Hal tersebut disampaikan oleh Akademisi Universitas Pendidikan Nasional (Undiknas), Dr. A.A.N. Eddy Supriyadinata Gorda, dalam keterangan tertulis yang diterima di Denpasar, Sabtu (3/5/2025).
“Hardiknas harus menjadi momen untuk merefleksikan langkah-langkah konkret dalam memperbaiki ketimpangan pendidikan di Indonesia,” tegasnya.
Menurut pria yang akrab disapa Gung Eddy ini, pendidikan harus menjadi hak yang merata, dengan kualitas yang setara di seluruh wilayah Indonesia, baik di kota besar maupun daerah terpencil. Gung Eddy menyoroti bahwa tanpa kebijakan yang jelas dan implementasi yang konsisten, semangat tahunan Hardiknas hanya akan menjadi seruan kosong tanpa dampak nyata.
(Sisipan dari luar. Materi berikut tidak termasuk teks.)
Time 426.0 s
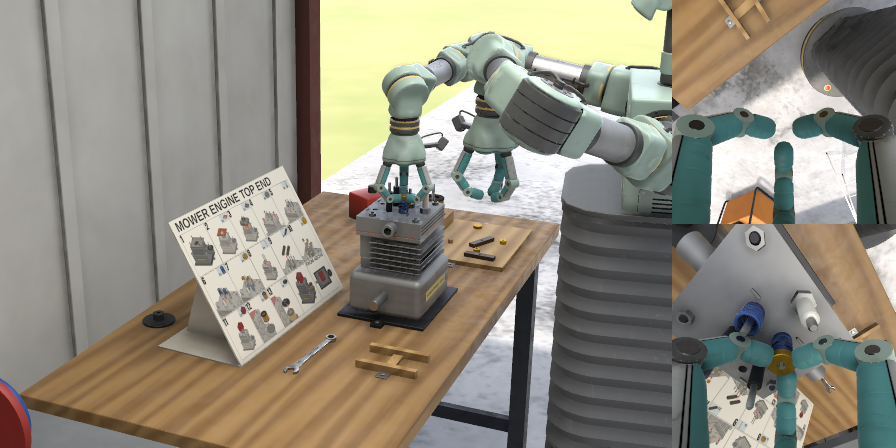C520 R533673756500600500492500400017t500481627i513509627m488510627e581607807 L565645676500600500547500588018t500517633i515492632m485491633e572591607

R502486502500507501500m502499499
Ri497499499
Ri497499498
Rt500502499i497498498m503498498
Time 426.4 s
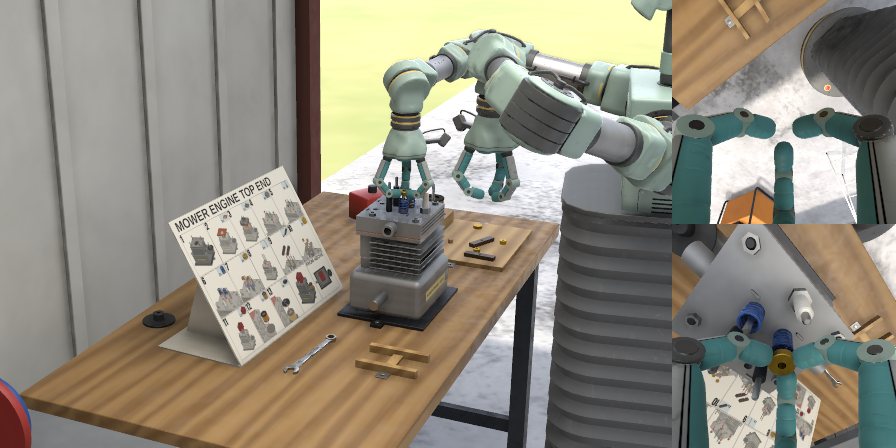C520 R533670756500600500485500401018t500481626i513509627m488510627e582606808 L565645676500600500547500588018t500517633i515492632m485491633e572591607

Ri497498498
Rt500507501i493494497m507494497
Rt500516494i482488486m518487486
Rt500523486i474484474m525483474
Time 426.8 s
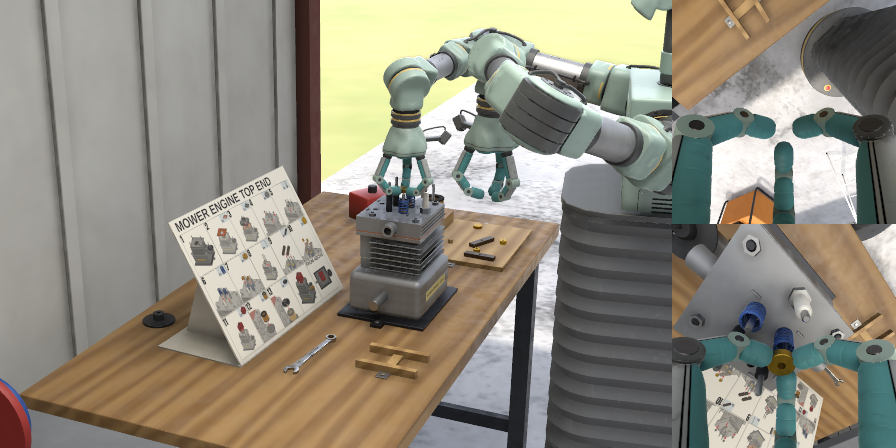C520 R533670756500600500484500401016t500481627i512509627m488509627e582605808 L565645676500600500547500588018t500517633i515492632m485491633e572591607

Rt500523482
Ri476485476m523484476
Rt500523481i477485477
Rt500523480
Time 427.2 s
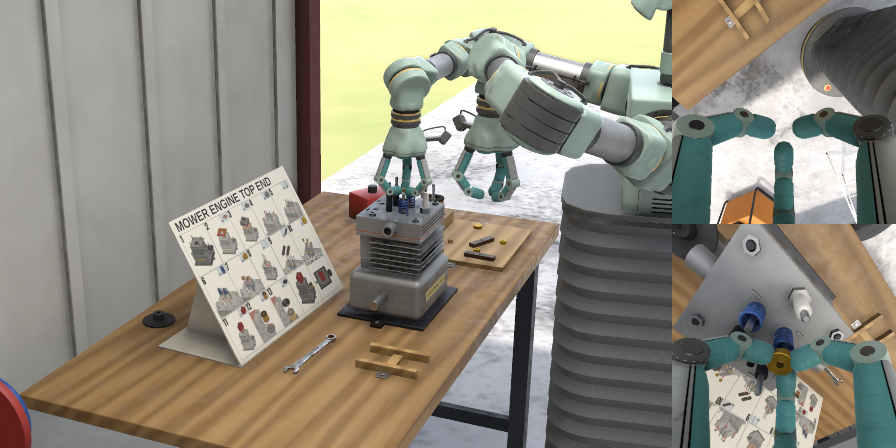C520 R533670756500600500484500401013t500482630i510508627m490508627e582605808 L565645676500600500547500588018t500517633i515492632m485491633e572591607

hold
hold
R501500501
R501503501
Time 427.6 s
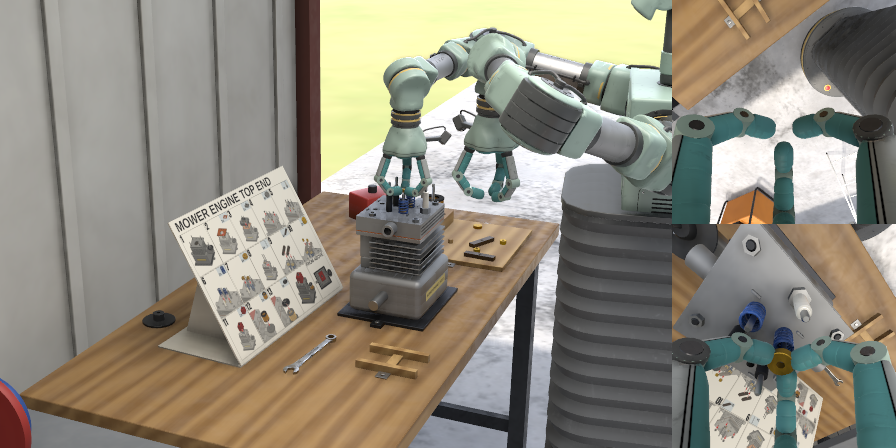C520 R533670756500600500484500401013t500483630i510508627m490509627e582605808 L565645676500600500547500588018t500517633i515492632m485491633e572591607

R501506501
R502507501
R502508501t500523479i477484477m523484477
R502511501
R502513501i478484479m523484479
“Tanpa kebijakan yang jelas dan implementasi yang konsisten, pendidikan yang dijanjikan dalam seruan-seruan tahunan akan tetap menjadi simbol tanpa dampak nyata,” katanya.
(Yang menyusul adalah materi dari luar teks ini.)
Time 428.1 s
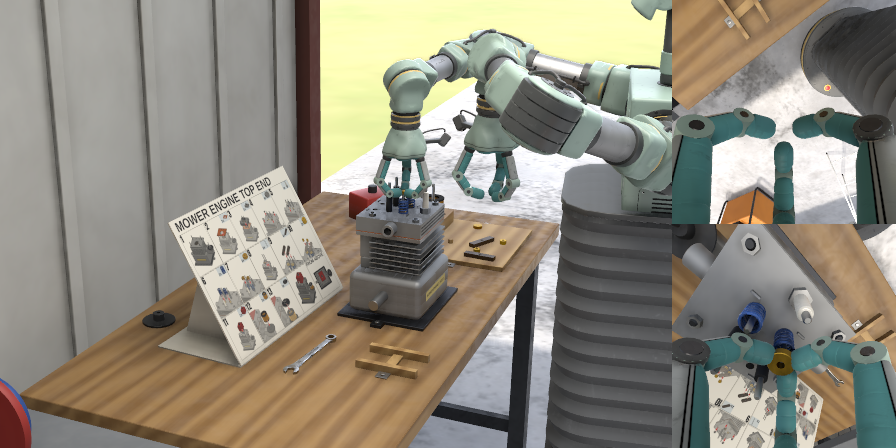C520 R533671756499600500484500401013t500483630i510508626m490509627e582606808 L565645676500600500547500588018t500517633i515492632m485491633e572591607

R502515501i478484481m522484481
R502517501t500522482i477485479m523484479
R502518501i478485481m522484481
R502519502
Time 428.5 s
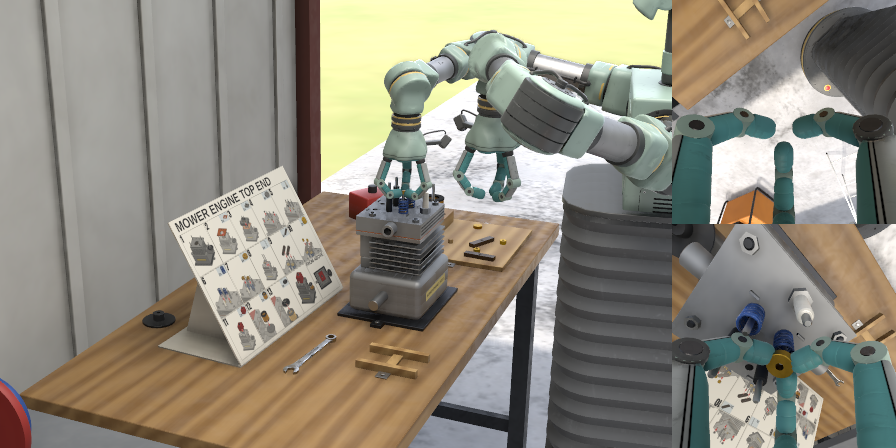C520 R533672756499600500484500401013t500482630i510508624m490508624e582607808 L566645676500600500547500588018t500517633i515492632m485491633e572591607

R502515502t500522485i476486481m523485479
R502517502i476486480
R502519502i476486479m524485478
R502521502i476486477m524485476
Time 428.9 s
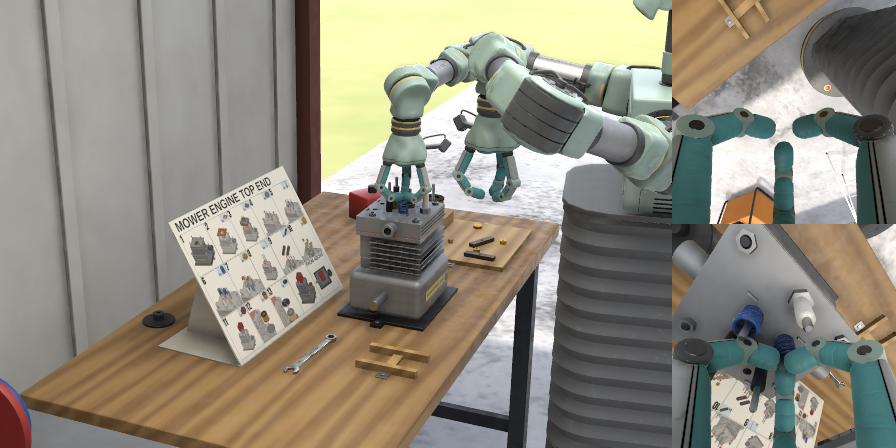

Ia mendorong pemerintah untuk menjadikan pendidikan sebagai pilar utama pembangunan bangsa, dengan menjamin keberlanjutan dan efektivitas berbagai kebijakan yang ada agar benar-benar mampu mengatasi ketimpangan yang masih terjadi.
Lebih lanjut, Gung Eddy menekankan bahwa pendidikan harus bisa beradaptasi dengan perubahan cepat di dunia kerja dan industri. Sistem pendidikan perlu dirancang secara fleksibel, agar siswa dapat belajar sesuai minat dan kemampuan mereka, tanpa mengabaikan standar akademik maupun penguasaan keterampilan.
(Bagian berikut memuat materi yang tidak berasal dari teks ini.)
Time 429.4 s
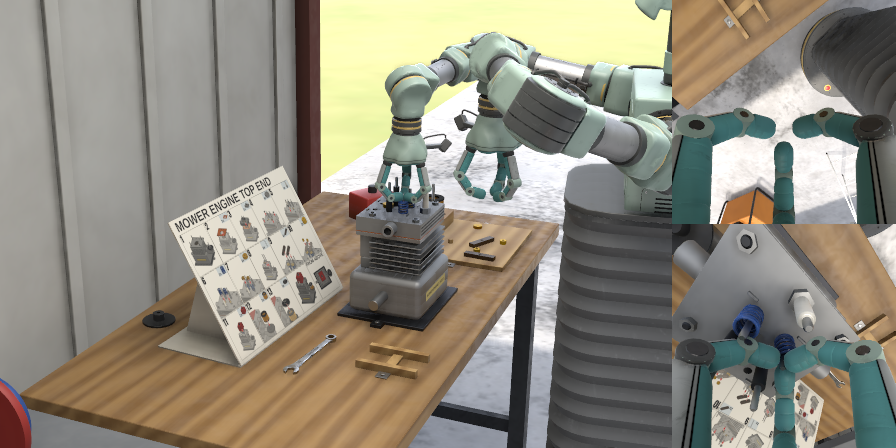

“Kebijakan pendidikan yang sukses adalah yang dapat menciptakan sistem pendidikan yang fleksibel, yang memungkinkan siswa untuk belajar sesuai dengan minat dan kemampuan mereka, sambil tetap mempertahankan standar tinggi dalam pencapaian akademik dan penguasaan keterampilan,” jelasnya.
Gung Eddy juga menggarisbawahi pentingnya memahami konsep sejati dari pendidikan dan sekolah, yang tidak hanya soal pengetahuan atau keterampilan teknis, tetapi juga membentuk karakter dan kesadaran sosial peserta didik.
“Sekolah tidak hanya mengajarkan keterampilan atau pengetahuan semata, tetapi juga tentang membantu siswa mengenali siapa mereka, apa nilai-nilai yang mereka pegang, berkolaborasi dengan teman-teman mereka, dan bagaimana mereka dapat berkontribusi positif dalam masyarakat,” ujarnya.
Ia pun mengajak publik untuk berpikir lebih kritis terhadap arah pendidikan nasional saat ini.
“Sudah saatnya kita berpikir kritis, apakah arah kebijakan pendidikan kita semakin mendekatkan kita pada cita-cita besar untuk membangun bangsa yang maju dan berdaya saing, atau justru semakin menjauhkan kita dari visi tersebut?,” katanya.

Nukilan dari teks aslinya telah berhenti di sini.